Слушая передачи иностранных радиостанций, чета Крюгеров огораживала радио многочисленными подушками, чтобы не услышали соседи: разоблачение влекло немедленную депортацию. Би-би-си сообщало о девяноста одной тысяче пленных, захваченных под Сталинградом, и о более чем ста сорока тысячах погибших с немецкой стороны. Всего лишь несколько десятков человек смогли вырваться из адского котла до того, как город был взят советскими войсками.

Ева также слушала коммюнике Wehrmacht Bericht [54] . А когда ей удавалось послушать звуковые послания пленных, транслируемые на волнах «Радио Москвы», потрясенная мукой, звучащей в голосах этих молодых людей, которых гнали в Сибирь, фрау Крюгер задавалась вопросом: не слишком ли это эгоистично — желать, чтобы Петер оказался заключенным, а не погибшим?

54

«Сводки вермахта» (нем.).

Вот Карл повернул ключ в замке. Ева слышала, как он положил вещи у входа.

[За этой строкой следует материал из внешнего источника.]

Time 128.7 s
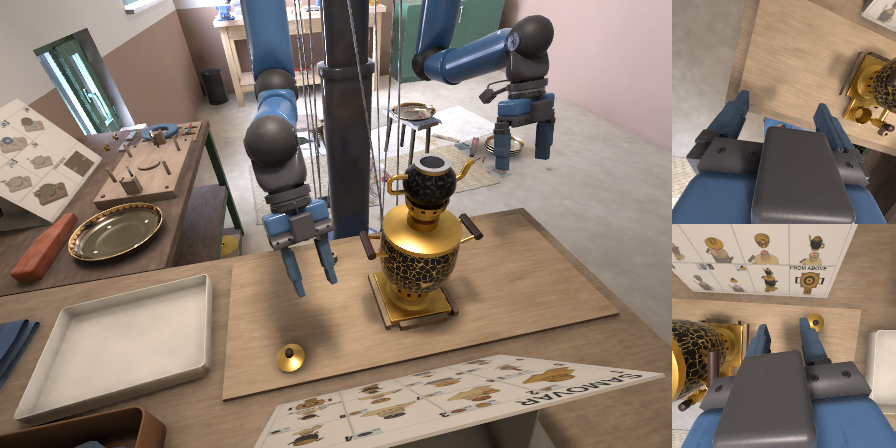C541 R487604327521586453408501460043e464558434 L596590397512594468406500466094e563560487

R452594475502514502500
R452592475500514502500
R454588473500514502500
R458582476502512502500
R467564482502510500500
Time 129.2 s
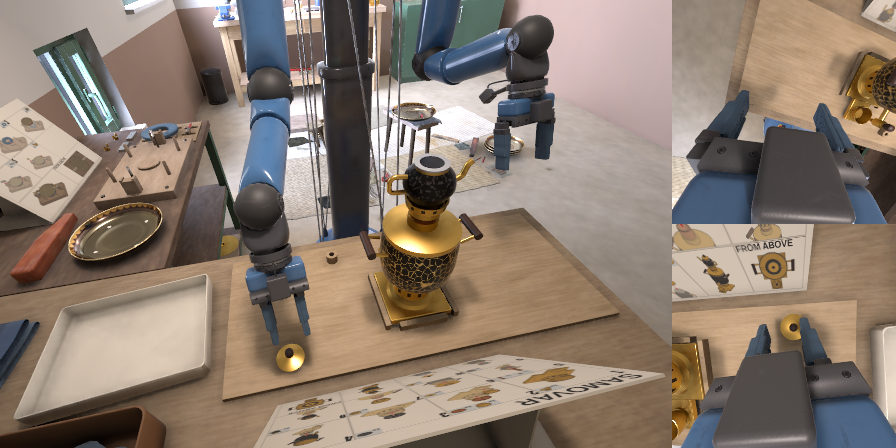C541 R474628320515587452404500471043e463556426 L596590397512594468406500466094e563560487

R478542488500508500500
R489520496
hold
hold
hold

— Я нашел настоящий чай, дорогая, — жизнерадостным тоном сообщил он жене. — Тот, что ты любишь. Невероятно, не правда ли?

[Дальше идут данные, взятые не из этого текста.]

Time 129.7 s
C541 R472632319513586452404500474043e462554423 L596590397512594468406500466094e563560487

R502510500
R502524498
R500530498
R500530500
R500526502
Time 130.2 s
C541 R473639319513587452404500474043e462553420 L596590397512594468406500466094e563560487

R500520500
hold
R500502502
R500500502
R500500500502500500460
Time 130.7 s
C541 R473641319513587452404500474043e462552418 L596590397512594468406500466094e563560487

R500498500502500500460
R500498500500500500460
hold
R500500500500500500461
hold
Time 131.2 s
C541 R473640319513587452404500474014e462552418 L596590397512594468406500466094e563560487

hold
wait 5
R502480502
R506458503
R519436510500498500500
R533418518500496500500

Мужчина зашел в кухню, затем в спальню. Ева знала, что супруг ищет ее. Она устало закрыла глаза. Любовь Карла угнетала. Она не могла больше выносить ни его обеспокоенного взгляда, ни его удручающей заботы. Однажды, когда женщина ощутила полную безысходность, когда существование в этом мире казалось ей бессмысленным, муж буквально вытащил ее. Тогда Карл смог найти слова, которые помогли Еве обрести силу духа. Но теперь все изменилось. Безутешная мать ждала лишь того дня, когда высшее командование сухопутных войск опубликует имена всех солдат, погибших под Сталинградом. Когда она окончательно уверится в том, что больше не увидит сына, она тоже покинет эту бренную землю.

— Почему ты сидишь в темноте? — спросил Карл, наконец обнаружив супругу.

Он зажег лампу. Среди белых чехлов, покрывающих мебель, на фоне огромного кресла она казалась такой маленькой и хрупкой! Когда Ева подняла на Карла абсолютно пустой взгляд, привычная тревога сжала его сердце. После их женитьбы он уже сталкивался с депрессиями Евы. После того как у нее случались выкидыши, Крюгер частенько присутствовал на репетициях оркестра, и тогда он убедился, что многие артисты обладают очень ранимой душой и способны на внезапные вспышки гнева. Страдания Евы причиняли Карлу почти физическую боль.

Он больше не чувствовал в себе той силы, что могла бы поддержать ее, вернуть к жизни. Он и сам был на пределе, шокированный тем неистовством, с каким Германия неслась к пропасти, подстегиваемая лаем одержимых нацистов. Мир сошел с ума, никто не мог остановить эту адскую машину, а скорбь Евы стала почти осязаемой. В какой-то момент Карл устыдился своих мыслей и решил, что недостоин той любви, что подарило ему Небо, любви, которую он испытывает к этой худенькой бледной женщине в поношенном пальто. Если бы он приложил больше усилий, то сейчас бы слушал, как она играет Шопена, и видел бы счастливое выражение на ее нежном лице.